Escrito por Eduardo M Romano el 18 diciembre, 2013
Imponerle un alto a la curva
que dicen que describe el tiempo.
Para acercarse y mirarlo un poco más de cerca
a ese sentimiento que va camino
de hacerse Deseo adentro nuestro.
Me refiero a uno irrefutable por lo que tiene
de verdad y de genuino.
Entonces ahí, traten de decirme si por caso
pueden ver en él,
el relieve de una cosa quieta,
o el amago de un hecho plano y liso.
En los asuntos del Deseo amoroso,
al que se le ocurra encontrar llanura,
es más que seguro,
y no lo digo para desilusionar a nadie,
es que tenga que vérselas con ventiscas y con torbellinos.
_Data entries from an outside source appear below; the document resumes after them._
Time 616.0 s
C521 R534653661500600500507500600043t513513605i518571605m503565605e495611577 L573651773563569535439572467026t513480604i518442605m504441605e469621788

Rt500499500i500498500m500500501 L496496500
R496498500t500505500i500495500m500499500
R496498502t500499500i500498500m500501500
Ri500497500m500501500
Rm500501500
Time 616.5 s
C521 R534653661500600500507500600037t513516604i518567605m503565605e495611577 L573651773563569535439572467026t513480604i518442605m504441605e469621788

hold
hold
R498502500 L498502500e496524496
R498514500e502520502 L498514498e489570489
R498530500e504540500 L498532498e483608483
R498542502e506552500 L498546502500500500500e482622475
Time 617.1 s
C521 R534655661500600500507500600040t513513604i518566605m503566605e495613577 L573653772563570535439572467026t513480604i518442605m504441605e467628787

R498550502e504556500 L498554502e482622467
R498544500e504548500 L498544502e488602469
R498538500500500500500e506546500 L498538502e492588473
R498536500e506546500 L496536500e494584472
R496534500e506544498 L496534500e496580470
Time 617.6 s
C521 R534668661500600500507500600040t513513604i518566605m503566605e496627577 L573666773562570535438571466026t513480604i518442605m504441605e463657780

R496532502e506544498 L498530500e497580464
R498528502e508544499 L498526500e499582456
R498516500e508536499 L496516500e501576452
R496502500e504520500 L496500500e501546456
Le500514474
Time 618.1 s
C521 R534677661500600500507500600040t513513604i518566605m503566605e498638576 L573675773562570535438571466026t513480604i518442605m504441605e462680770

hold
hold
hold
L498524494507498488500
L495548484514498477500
Sumado al hecho de que en estas cosas,
las luces pueden dárseles por palidecer
justtito cuando uno más está buscando cuentas claras
y esclarecimiento…por más tenue que sea…
…créanme que puede llegar a encontrarse en el medio
de algo de lo más confuso y opaco…y muy diferente
a lo diáfano
que muchos “tips” ,
no hacían otra cosa que vociferar a los cuatro vientos.
También les confieso, que me produce algo de gracia,
y no lo digo de malo,
sólo porque aún me sorprende esa clase de ingenuidad
empecinada en negar ciertas cosas.
Y que al pronunciar por ejemplo Goce, Deseo, Fantasmas de adentro,
se queden así como quietos,
esperando que lo que sigue va a ser seguro
una especie de planicie tranquila y mansa.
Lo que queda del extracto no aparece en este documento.